I knew then, with my arms wrapped around her, there was no way I could continue to be around her with the way she was consuming my every thought. There also wasn't a goddamn thing I was willing to do about it.

"I'm sorry," I whispered into her hair.

"Why?" She brought her eyes to meet mine. "You have no reason to be sorry. You saved me."

"There are shitty people out there, Ami," I mumbled, hoping I wasn't about to reveal too much. "There are good ones, too."

"Funny, my brother used to say things like that to me." Brushing her tears away, she took a deep breath and smiled. "Andrew was always looking for the good side, the sunny side. Which was funny because he was this hot shot baseball player, pitcher, number five." She gave me a smile as though she knew I'd laugh at the way she described him like a sports announcer.

It felt so surreal hearing her talk. For over two weeks, I talked to her, wondering if this moment would ever come, if she would actually talk to me.

Ami went on to explain that Andrew, her brother, was just starting out in his career and skipped out on college, much like me, and was just about to sign for his pro career. And then the plane crash happened. A chance at a lifetime never fulfilled.

I had a really hard time with it when I learned about what happened to Ami's older brother. He was the exact same age as me. My first thoughts when she had told me went back to when I entered the draft and how my family was with me.

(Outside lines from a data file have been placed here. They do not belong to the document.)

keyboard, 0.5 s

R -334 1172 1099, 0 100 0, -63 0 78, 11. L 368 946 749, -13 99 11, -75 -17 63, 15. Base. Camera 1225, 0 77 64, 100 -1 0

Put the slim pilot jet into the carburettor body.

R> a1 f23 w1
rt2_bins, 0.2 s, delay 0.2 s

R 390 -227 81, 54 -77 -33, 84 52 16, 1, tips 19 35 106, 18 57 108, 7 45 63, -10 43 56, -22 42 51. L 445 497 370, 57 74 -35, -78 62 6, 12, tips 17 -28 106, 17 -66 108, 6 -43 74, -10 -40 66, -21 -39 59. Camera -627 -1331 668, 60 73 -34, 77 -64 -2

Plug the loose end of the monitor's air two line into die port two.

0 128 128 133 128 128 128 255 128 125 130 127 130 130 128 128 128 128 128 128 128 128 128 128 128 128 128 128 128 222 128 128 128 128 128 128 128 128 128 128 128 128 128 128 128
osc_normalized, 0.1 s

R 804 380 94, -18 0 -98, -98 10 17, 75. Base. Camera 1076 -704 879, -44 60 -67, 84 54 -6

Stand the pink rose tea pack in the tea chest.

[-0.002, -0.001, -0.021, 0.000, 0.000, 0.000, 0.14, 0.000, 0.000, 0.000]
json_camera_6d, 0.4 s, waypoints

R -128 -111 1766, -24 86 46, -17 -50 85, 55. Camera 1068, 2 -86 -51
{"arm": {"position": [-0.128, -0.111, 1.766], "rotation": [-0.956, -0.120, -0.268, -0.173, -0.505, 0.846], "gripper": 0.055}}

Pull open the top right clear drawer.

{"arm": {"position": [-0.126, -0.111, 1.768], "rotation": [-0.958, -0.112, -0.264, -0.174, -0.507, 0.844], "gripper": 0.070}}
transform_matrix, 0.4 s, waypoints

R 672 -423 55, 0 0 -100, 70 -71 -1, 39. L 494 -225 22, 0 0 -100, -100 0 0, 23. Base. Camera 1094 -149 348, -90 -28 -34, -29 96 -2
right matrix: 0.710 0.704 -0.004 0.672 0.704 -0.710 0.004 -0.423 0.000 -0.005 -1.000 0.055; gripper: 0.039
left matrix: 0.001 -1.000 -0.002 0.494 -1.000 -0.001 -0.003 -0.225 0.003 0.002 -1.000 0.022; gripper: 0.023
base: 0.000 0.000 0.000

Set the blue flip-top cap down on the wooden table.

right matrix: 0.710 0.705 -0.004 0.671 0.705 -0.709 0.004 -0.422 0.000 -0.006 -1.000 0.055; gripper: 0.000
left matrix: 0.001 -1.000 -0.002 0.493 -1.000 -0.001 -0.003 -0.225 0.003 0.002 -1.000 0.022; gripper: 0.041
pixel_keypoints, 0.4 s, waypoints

What if something like that had happened?

Why did I get to live my dream and Andrew didn't?

Why did shit like this happen?

Why them?

When she told me, I was sad. She was young, he was young, and I couldn't imagine the pain she went through.

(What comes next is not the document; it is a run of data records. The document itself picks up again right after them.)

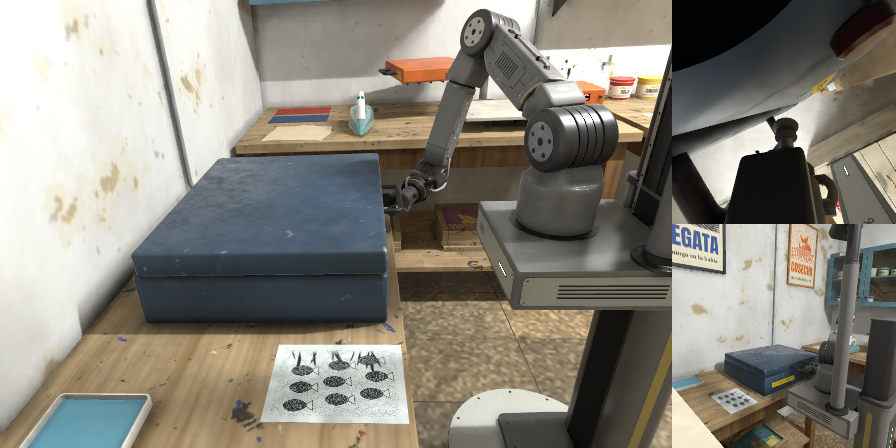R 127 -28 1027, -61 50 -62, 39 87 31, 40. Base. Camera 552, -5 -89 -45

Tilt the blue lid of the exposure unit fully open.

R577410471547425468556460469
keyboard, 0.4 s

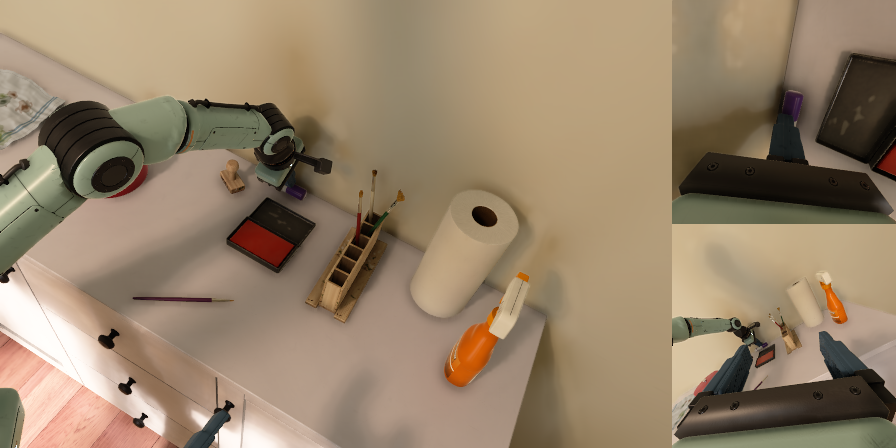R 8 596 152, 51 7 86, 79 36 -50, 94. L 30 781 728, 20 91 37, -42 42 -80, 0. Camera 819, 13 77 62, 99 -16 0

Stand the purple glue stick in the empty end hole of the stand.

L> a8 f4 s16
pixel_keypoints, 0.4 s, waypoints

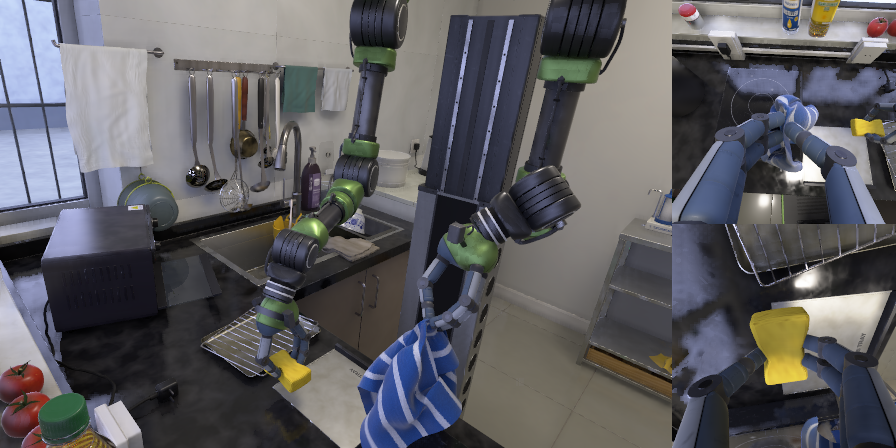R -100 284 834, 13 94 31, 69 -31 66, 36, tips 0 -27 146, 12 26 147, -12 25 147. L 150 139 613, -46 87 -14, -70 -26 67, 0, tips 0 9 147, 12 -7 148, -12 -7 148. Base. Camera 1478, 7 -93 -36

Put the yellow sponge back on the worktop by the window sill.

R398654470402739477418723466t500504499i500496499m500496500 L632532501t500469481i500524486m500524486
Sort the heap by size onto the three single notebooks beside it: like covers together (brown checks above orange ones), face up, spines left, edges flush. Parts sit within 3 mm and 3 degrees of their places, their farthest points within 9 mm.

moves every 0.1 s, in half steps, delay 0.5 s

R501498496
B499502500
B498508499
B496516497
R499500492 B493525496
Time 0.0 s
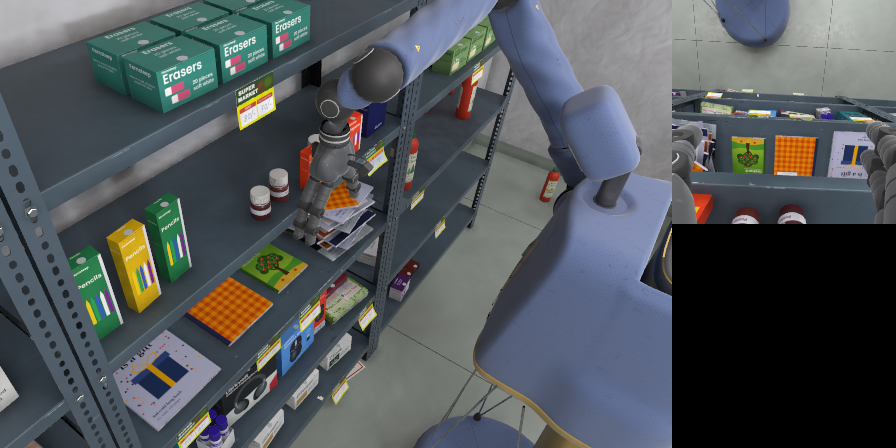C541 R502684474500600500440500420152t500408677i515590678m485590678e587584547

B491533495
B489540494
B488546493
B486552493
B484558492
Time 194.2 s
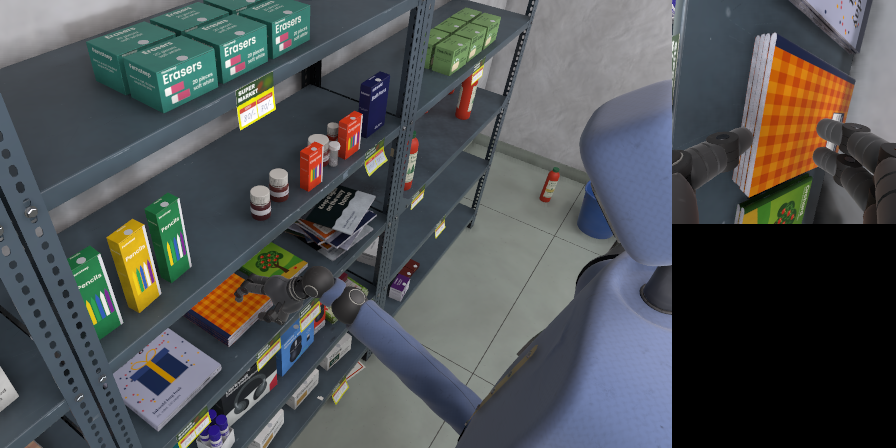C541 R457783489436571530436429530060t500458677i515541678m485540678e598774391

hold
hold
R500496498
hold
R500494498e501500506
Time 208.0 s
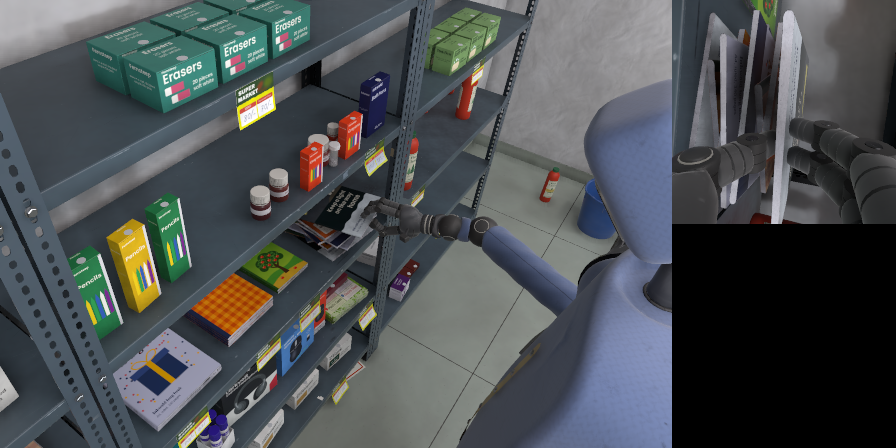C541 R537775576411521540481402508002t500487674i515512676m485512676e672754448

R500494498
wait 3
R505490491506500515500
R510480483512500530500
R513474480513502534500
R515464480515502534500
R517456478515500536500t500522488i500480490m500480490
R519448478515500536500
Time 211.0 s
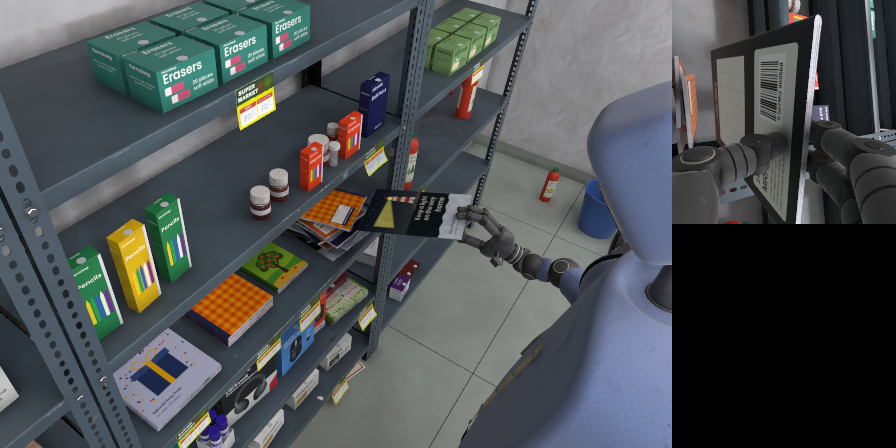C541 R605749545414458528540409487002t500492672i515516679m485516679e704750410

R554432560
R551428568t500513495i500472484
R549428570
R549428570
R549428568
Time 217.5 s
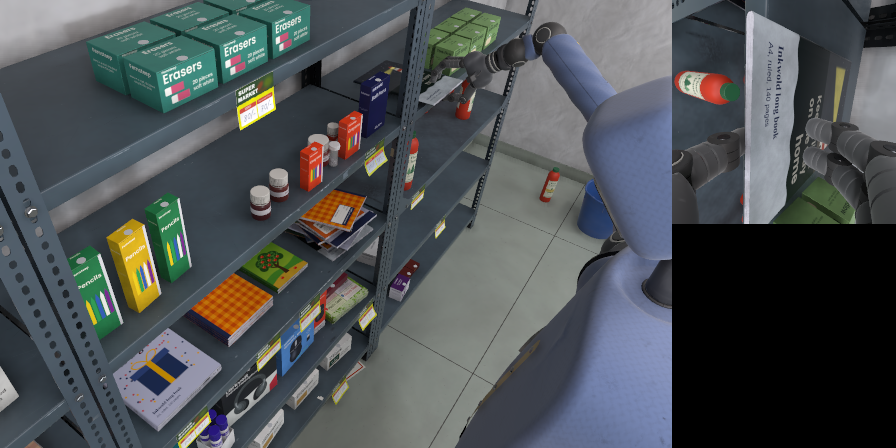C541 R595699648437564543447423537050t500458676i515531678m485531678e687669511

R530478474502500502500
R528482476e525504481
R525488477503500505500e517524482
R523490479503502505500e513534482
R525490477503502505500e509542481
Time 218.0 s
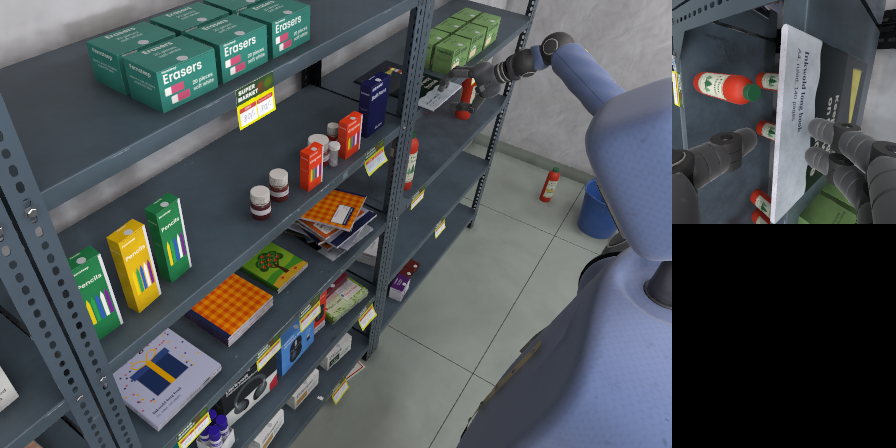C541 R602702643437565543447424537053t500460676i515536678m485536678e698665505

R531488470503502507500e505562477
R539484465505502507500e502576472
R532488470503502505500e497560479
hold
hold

To save myself the embarrassing part of getting choked up through her story, I didn't speak. It frustrated me, consumed me even, but I was finally starting to understand why I attached myself to her. I wanted to protect her.

For everyone out there each day, each year, is arguably different than the last, bringing with it different struggles, highs, lows, new friends, and fading friends. In five days, in twenty minutes, in a second, everything about that year could change.

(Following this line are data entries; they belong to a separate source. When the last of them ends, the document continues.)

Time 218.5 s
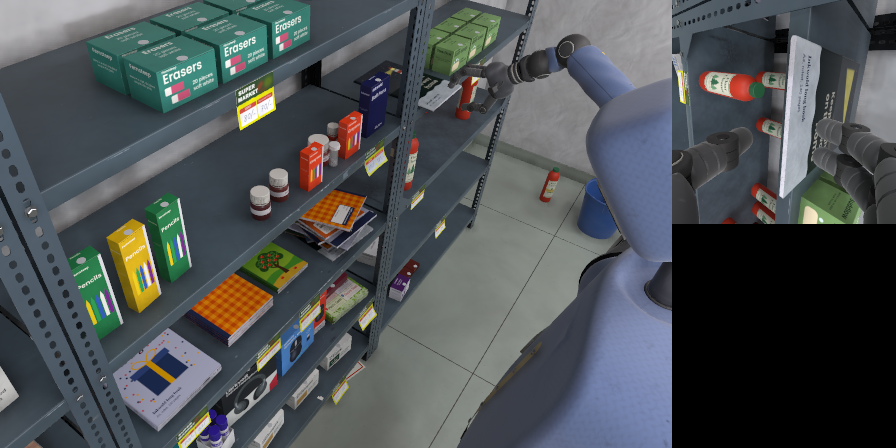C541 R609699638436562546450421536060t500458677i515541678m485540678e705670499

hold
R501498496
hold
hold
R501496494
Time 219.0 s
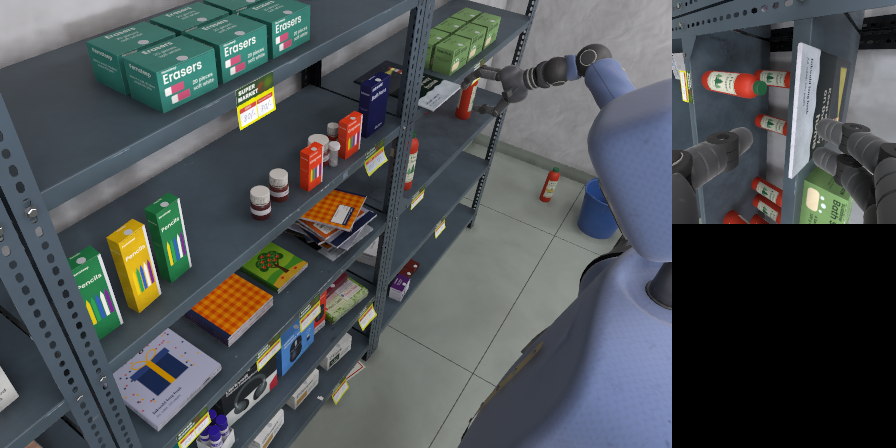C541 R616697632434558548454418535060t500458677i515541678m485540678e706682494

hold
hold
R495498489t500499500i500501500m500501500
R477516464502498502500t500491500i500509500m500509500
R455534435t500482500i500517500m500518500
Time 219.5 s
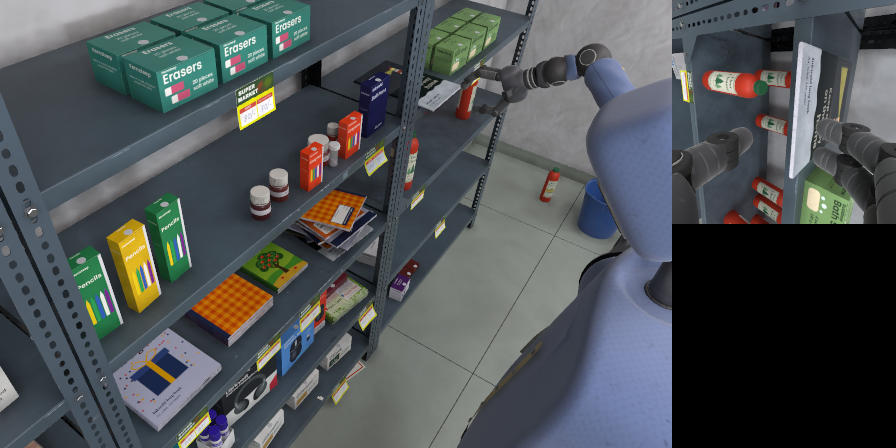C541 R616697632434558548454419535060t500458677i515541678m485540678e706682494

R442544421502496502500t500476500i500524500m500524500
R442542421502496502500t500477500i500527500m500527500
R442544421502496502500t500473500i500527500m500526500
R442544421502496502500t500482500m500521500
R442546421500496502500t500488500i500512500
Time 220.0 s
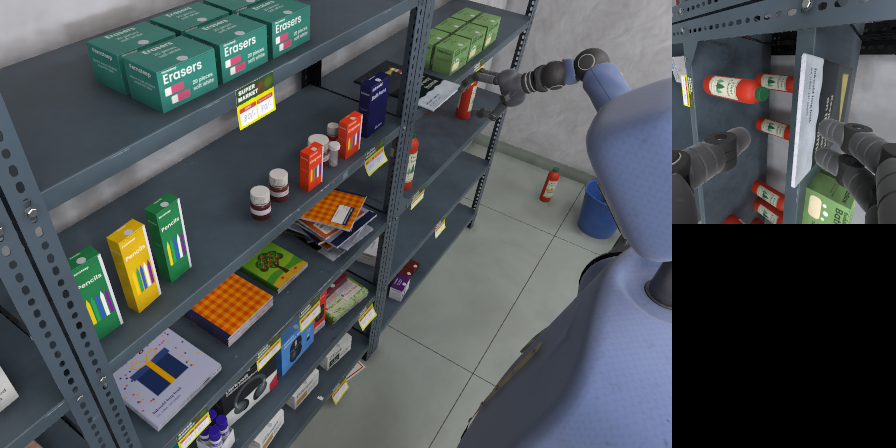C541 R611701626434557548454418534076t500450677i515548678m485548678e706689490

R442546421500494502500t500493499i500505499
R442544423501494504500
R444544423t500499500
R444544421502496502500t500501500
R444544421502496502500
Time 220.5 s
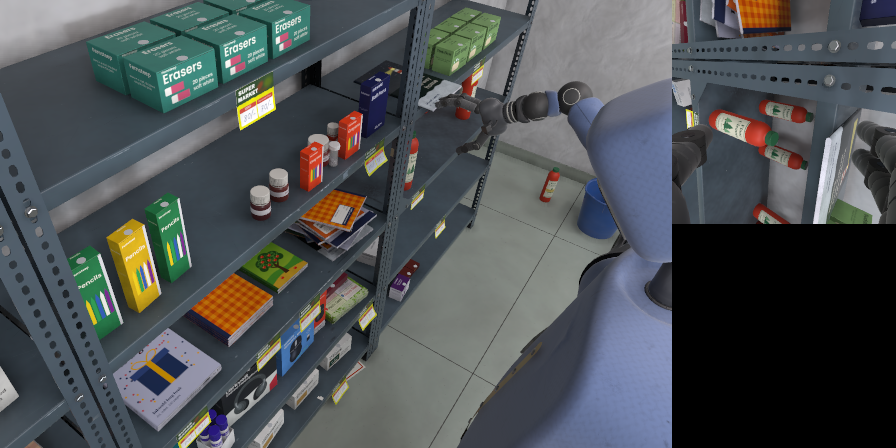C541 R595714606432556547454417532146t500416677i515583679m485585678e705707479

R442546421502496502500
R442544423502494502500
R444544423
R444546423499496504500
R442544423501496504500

Taking a different route to work ends in an accident. Planning a vacation for years, only to die in a plane crash. A chance of a lifetime destroyed in that one split second when that year becomes different from the last.

But then there was the second chance, the swerve to miss the car coming into your lane, and you gain control, your adrenaline taking over and you're thankful for being alive. The choppy weather and turbulence stabilizes, and the plane rights itself. You're safe and you look out the window.

A deep breath, a second chance, and everything seems different and will because it's new, it's your chance.

Those who wanted that second chance got it. Those who didn't were left trying to either prove there was nothing wrong in the first place or ignore that it was even there.